Perpanjangan operasi SAR tersebut sejalan dengan penetapan status tanggap darurat bencana selama 14 hari oleh Pemerintah Kabupaten Bandung Barat.
Kepala Basarnas Marsekal Madya TNI Mohammad Syafii mengatakan, keputusan memperpanjang operasi SAR diambil setelah dilakukan evaluasi bersama Forum Koordinasi Pimpinan Daerah (Forkopimda) Kabupaten Bandung Barat.
“Operasi SAR akan terus dilanjutkan selama masih ada harapan untuk menemukan korban. Kami mohon doa agar cuaca tetap bersahabat sehingga pencarian sisa korban dapat berjalan maksimal,” ujar Syafii, Sabtu (31/1/2026).
Pada pelaksanaan operasi SAR hari ketujuh (H+7), tim SAR gabungan berhasil menemukan lima bodypack di area worksite A1 dan A2. Syafii menambahkan, kondisi cuaca relatif kondusif sejak pagi hingga sore hari sehingga mendukung proses pencarian.
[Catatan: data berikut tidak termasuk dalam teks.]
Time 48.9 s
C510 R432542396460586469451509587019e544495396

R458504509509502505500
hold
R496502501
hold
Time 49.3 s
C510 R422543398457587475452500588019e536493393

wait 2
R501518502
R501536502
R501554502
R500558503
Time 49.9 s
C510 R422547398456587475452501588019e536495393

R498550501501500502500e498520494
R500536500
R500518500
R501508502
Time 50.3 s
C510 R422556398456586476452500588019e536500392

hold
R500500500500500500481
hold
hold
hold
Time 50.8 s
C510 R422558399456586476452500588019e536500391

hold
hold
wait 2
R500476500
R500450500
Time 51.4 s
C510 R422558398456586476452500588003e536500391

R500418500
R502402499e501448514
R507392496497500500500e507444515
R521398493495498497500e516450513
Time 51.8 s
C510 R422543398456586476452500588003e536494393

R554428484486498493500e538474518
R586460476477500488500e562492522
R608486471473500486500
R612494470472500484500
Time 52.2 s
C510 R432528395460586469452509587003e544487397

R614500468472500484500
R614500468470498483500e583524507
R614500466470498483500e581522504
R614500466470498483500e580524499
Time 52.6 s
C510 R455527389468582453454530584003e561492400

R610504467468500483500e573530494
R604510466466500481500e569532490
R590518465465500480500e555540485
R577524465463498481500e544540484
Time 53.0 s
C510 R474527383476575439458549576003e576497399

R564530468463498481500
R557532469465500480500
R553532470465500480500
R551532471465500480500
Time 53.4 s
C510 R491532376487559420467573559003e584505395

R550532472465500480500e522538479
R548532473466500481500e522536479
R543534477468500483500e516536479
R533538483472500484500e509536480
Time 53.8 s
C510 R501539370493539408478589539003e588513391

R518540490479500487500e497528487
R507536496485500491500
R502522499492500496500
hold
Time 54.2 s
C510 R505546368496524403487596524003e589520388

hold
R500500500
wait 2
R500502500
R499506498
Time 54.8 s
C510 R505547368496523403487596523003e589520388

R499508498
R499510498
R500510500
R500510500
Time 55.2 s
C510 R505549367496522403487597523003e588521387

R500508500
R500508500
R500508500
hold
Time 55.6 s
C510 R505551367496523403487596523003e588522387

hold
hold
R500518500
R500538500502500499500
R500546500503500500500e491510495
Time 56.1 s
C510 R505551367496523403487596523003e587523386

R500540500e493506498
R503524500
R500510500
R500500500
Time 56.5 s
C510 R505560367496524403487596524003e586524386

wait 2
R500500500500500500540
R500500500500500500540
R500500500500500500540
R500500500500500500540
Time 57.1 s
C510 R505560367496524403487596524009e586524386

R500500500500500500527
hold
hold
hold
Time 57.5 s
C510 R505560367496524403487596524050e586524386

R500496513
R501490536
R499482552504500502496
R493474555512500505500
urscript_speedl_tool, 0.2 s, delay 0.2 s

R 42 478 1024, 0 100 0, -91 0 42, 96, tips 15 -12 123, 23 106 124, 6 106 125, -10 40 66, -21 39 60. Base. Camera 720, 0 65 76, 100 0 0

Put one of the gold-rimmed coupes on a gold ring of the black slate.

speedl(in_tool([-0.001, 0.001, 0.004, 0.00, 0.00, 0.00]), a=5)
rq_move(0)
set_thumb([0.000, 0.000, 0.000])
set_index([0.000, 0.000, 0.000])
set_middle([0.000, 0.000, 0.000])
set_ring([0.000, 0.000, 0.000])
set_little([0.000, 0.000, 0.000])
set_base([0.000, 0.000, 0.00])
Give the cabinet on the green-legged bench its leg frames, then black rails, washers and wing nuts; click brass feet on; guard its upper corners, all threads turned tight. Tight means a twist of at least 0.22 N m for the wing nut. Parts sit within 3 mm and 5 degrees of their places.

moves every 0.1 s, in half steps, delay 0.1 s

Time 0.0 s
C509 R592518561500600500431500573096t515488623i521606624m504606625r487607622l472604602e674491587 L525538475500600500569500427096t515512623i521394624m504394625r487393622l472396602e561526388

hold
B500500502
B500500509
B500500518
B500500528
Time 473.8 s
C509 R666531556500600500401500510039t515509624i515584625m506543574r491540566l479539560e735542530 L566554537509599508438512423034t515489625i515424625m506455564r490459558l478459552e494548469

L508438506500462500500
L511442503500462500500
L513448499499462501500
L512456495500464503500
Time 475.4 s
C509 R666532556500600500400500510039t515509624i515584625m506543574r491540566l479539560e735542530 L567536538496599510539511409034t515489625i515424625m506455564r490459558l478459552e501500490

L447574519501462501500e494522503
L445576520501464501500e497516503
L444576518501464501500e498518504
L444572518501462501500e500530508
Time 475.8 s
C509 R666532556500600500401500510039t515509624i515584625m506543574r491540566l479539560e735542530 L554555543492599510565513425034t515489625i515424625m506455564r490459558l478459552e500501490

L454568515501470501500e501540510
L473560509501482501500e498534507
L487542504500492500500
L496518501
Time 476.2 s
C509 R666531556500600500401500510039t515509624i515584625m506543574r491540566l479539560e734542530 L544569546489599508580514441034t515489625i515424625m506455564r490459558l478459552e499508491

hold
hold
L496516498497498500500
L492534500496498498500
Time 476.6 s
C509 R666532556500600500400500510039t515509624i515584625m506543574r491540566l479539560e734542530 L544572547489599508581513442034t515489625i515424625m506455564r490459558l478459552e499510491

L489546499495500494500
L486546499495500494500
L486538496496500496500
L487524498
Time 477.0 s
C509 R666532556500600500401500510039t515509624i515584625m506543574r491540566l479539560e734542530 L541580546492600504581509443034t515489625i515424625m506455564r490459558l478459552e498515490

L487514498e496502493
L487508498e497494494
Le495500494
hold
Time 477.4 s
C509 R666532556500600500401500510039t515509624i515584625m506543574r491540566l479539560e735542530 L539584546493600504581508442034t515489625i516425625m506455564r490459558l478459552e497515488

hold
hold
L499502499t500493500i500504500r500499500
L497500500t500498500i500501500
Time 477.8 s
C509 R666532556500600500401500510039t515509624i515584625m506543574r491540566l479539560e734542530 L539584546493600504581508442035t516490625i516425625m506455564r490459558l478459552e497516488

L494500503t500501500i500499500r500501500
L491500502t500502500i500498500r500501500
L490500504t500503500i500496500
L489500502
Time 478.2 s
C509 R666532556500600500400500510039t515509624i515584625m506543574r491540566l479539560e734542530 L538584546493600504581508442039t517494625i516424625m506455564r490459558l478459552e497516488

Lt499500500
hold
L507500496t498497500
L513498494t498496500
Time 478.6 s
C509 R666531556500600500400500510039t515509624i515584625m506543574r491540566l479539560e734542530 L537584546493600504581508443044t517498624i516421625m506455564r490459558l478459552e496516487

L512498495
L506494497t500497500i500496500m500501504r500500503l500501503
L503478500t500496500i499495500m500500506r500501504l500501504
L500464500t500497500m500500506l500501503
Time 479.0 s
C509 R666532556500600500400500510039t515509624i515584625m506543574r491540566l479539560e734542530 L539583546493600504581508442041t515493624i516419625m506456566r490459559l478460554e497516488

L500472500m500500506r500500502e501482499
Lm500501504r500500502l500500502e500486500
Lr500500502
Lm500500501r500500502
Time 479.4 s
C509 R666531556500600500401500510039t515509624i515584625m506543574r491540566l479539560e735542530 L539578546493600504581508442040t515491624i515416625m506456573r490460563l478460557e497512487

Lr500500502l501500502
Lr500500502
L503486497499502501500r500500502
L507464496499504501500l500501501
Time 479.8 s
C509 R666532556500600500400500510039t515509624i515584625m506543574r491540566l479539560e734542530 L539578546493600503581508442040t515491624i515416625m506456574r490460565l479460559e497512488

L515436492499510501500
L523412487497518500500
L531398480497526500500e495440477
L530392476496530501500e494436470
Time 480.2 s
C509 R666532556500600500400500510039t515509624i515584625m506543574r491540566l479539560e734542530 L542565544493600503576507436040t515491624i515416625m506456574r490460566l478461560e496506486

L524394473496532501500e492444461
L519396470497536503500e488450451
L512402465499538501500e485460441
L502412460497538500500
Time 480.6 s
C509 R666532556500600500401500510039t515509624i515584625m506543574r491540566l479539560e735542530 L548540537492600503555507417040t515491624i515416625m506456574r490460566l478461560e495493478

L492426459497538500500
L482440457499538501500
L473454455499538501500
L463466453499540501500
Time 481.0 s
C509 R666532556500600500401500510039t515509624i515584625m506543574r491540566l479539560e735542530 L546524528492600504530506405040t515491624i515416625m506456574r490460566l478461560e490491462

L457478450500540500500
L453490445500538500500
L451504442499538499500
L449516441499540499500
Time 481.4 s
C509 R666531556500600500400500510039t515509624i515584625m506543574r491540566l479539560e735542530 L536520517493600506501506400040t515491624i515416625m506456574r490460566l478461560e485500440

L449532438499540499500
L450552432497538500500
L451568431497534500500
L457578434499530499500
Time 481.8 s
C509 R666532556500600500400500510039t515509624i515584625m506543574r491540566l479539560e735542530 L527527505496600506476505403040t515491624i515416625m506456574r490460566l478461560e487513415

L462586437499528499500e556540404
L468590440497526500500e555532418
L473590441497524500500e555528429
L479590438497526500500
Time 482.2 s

Hingga hari ketujuh operasi SAR, total sebanyak 60 bodypack telah berhasil dievakuasi. Sementara itu, 20 bodypack lainnya masih dalam proses pencarian.
“Sejak hari pertama hingga hari ketujuh operasi SAR, kami telah mengevakuasi 60 bodypack. Masih ada 20 korban yang terus kami upayakan untuk ditemukan,” kata dia.
Sementara itu, Pemerintah Kabupaten Bandung Barat mengalokasikan anggaran sebesar Rp 7,3 miliar dari pos Belanja Tidak Terduga (BTT) APBD untuk penanganan darurat bencana longsor di Desa Pasirlangu.
Incident Commander (IC) Bencana Longsor Pasirlangu, Ade Zakir, menjelaskan bahwa anggaran tersebut difokuskan pada tiga klaster penanganan bencana, yakni bidang kesehatan melalui Dinas Kesehatan, bidang sosial melalui Dinas Sosial, serta penanganan kebencanaan melalui Badan Penanggulangan Bencana Daerah (BPBD).
“Status darurat bencana telah ditetapkan selama 14 hari. Penetapan masa darurat maupun penambahan anggaran akan dievaluasi setelah masa tanggap darurat berakhir,” ujarnya.